The data visualization workshop (10/29) was particularly helpful in understanding how data visualization should be approached. Indeed, the digital fellows stressed to importance to think and visualize with our minds before working with data.

Assuming that we already have a particular set of data, it is essential to understand what and how we would like to visualize. Therefore, it is useless to start right away with excel (and it was indeed, interesting how many of us had this impulse of using right away that software but without really knowing what to do).

We started with a data set sample providing different information about the Titanic’s passengers (gender, survived, age, name, class, etc.). The following step was the decision of which relationships we wanted to visualize. So, (and this is just an example) we picked a few categories such as survival and class, in order to see their relationship. How did class affect the survival rate?

Then, by using some crayons and a white piece of paper, we tried to imagine and reproduce how we wanted to visualize the questions we asked to our data and their relationship.

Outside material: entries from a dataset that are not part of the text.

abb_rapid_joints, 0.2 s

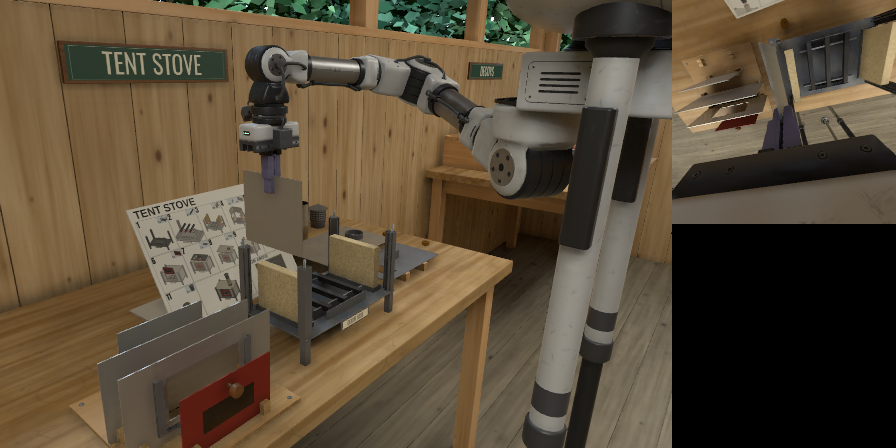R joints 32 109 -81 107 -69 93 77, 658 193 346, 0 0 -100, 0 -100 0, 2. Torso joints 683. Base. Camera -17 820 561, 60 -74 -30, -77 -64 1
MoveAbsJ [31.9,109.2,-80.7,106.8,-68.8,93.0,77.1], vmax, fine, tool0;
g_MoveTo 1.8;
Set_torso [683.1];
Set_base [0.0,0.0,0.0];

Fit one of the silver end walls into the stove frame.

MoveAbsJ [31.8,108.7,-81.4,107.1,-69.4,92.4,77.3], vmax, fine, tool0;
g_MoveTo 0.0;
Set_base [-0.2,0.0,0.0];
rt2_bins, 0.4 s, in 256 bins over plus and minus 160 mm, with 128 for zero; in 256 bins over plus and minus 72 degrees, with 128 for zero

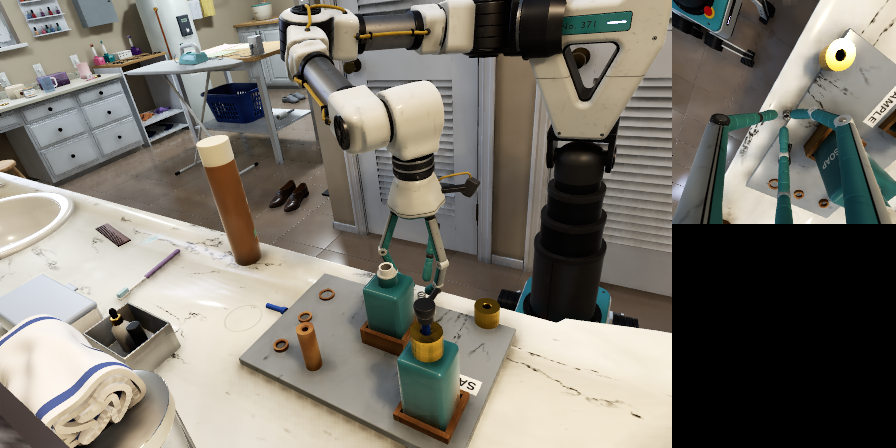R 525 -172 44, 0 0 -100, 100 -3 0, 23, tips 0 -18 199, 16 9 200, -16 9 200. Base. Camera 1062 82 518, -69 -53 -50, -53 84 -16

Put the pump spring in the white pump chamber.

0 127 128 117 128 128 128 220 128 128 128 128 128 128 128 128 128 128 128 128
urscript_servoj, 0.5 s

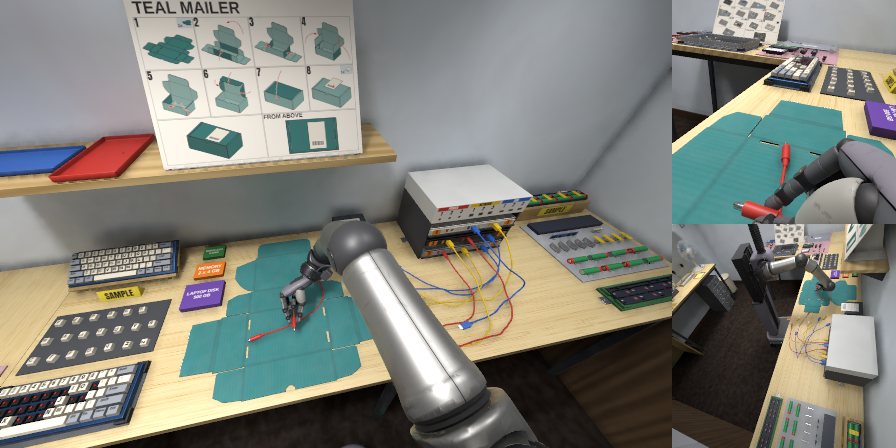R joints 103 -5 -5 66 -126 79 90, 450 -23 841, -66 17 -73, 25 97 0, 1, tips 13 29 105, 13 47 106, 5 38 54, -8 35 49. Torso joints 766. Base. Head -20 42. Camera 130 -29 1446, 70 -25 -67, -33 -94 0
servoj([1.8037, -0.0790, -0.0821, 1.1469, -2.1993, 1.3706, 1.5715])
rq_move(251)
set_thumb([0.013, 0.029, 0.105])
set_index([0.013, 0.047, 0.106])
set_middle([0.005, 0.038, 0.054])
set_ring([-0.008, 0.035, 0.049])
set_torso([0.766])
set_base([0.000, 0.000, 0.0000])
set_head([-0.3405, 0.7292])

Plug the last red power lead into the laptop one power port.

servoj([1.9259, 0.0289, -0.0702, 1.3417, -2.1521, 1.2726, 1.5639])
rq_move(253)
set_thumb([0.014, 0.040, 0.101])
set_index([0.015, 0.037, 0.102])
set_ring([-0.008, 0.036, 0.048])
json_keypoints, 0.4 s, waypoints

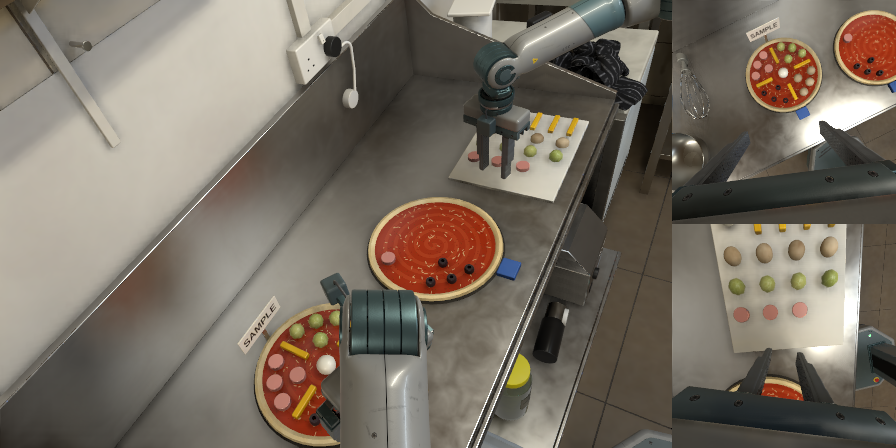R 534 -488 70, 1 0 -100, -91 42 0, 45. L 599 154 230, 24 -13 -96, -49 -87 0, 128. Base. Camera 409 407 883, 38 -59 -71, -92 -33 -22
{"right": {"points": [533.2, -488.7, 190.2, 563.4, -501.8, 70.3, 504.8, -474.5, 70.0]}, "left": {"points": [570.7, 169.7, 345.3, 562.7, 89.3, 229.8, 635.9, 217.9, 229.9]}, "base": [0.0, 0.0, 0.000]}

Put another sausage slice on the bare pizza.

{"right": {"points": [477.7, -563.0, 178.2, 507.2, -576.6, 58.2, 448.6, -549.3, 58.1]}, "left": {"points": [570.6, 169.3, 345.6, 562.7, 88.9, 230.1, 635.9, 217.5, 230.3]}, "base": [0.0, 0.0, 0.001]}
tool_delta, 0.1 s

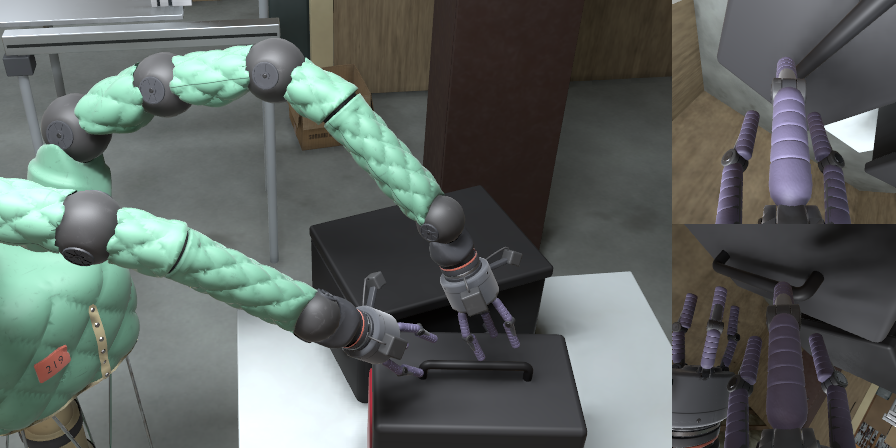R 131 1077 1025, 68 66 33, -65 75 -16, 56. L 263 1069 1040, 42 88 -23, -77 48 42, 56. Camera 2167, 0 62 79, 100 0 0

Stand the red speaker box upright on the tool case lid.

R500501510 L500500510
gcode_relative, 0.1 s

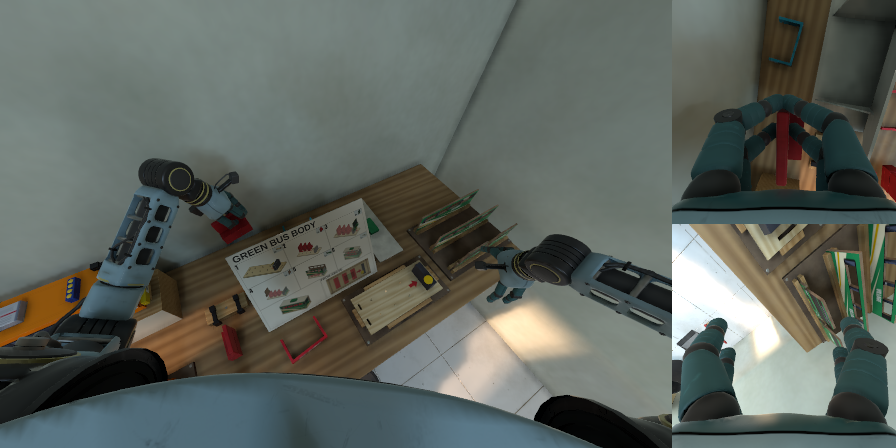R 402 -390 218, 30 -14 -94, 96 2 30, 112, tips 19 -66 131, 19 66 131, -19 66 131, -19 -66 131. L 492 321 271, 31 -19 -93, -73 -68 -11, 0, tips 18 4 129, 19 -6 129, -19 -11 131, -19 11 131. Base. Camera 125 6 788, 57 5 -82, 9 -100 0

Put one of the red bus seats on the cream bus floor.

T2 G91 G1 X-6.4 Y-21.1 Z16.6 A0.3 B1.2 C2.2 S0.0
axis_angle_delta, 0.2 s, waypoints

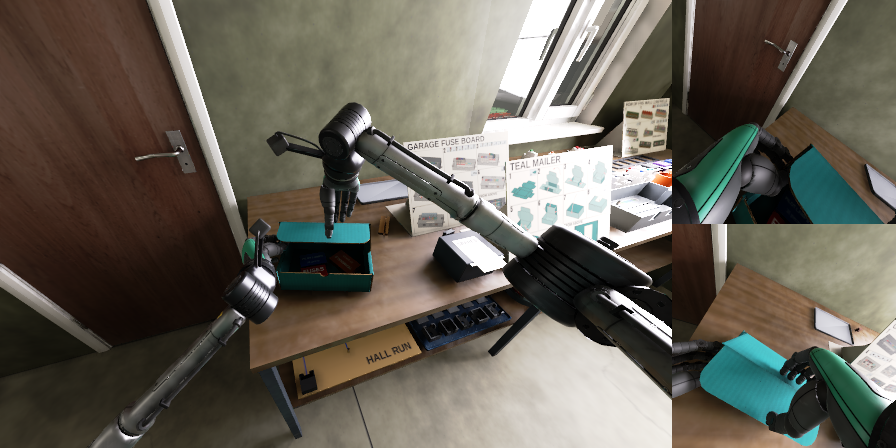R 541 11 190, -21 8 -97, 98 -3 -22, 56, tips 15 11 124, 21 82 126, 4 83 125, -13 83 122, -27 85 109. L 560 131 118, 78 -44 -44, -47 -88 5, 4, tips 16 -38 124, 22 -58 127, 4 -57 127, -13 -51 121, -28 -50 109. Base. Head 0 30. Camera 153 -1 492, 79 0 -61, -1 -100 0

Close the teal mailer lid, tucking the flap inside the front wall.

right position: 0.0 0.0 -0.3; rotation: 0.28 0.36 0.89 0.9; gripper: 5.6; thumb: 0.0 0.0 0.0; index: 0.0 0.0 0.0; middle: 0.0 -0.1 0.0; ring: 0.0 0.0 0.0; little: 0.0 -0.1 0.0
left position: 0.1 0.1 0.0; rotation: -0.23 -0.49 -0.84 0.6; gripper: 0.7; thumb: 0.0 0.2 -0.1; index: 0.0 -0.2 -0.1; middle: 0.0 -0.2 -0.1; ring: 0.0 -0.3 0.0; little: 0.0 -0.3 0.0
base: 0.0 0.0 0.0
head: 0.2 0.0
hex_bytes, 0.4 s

Pretty soon the how became the big issue. How does a particular visualization convey certain information? How can we avoid confusion and provide a clear understanding of a particular issue?
So, for instance, we moved quite quickly from the pie diagram to different kind of graphs. The pie does its best when we want to show two things: one independent and one independent, in other words, how much is one thing in percentage to the other thing.
In order to provide a clearer representation of more than two categories we looked for a different kind of visualization.
In this process we learned to look carefully at 4 categories that can help us in elaborating different categories and variables in the same visualization:

1) line
2) color
3) shape
4) area/fill

Line_Shape_Color_area

After having chosen the data, and the relationship we wanted to represent, we entered our data in excel. From this point on, we learned to use a powerful excel tool: pivot tables. This function allows users to sort and summarize data according to different criteria. This selection is then represented into a second table. In other words, pivot tables help in understanding particular realtionships and trends in larger data set.

Pivot tablesFrom this point on, we could use Excel’s previews of different graphs in order to understand which visualization we could use to construct the most effective representation of the relationship we wanted to emphasize.

Finally, the digital fellows suggested us many different softwares paricualry helpful for data visualization:

GUI Based:
– google charts
– tableau

R-ggplot
Python-matplotlib/seaborne/basemap/cartopy
Javascript-D3

Mapping:
GIS-ArcGIS
CartoDB —> change over time

p.s. I’m sorry for the excel picture in Italian 🙂